Many people with misophonia develop anticipatory anxiety about situations where triggers might be present. This can lead to avoidance behaviors and social isolation. Lack of understanding by others can also result in conflict. The disorder can therefore seriously interfere with family, professional and social relationships. 

 

What can you do if you have misophonia? 

 

While misophonia can be tough to live with, there are ways to manage it. Here are some tips: 

 

  • Wear hearing protection 

Purchase good earplugs or earmuffs and make sure you always have them with you so you can protect yourself from trigger noises. Alpine hearing protection for concentration not only helps to maintain focus, but also provides relief from misophonia.

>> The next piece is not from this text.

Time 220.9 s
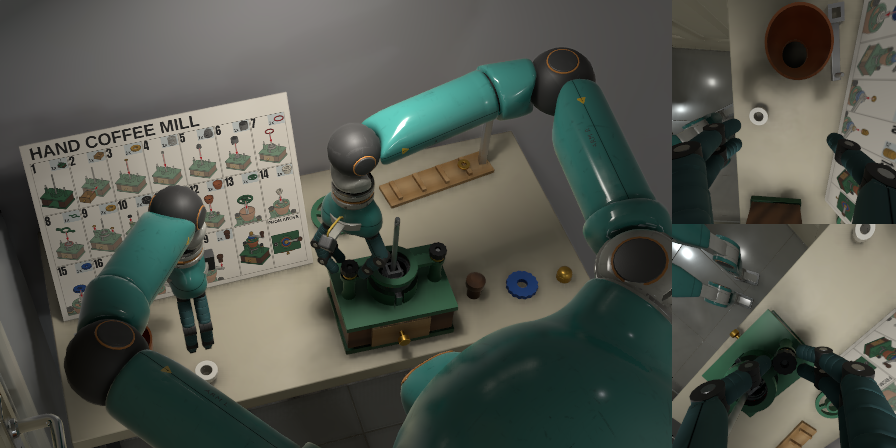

Do you suffer from triggers especially in the evening or at night, such as from a snoring partner? Take a look at our earplugs for sleep. 
 

  • Limit stress 

Misophonia symptoms often worsen when you're stressed. Although stress isn’t always avoidable, you can manage it better with healthy habits: regular exercise, a nutritious diet, and good sleep. Techniques like deep breathing and progressive muscle relaxation can also help.
  

  • Seek professional help 

Seeing a specialist is highly recommended. Misophonia is often treatable with a multidisciplinary approach. Cognitive Behavioral Therapy (CBT) has proven effective, helping people understand their reactions and develop coping strategies. Dialectical behaviour therapy (DBT) focuses on dealing with emotions through techniques such as mindfulness, emotional regulation and development of stress tolerance. In some cases, Tinnitus Retraining Therapy (TRT) has also been found to work well for misophonia; this involves learning to tolerate trigger sounds so they don't affect you as much. People who are frequently or quickly triggered can try a white noise device; this produces sounds designed to distract from triggers and reduce reactions. 
 

  • Share your experiences with other misophonia patients  

Feeling isolated? You’re not alone. A 2023 study found that about 18.4% of people in the United Kingdom live with misophonia - nearly 1 in 5! Of course, not everyone suffers equally, but there are numerous online communities where people with misophonia share their experiences and support each other. 
 

  • Talk about it with those closest to you 

It’s important to open up to close family and friends about your misophonia. Share your experiences and explain your triggers. A little understanding from loved ones can go a long way toward reducing conflict and making daily life easier. 

 

This article is for informational purposes only and does not replace medical advice. Have questions about your health? Contact a doctor or healthcare provider.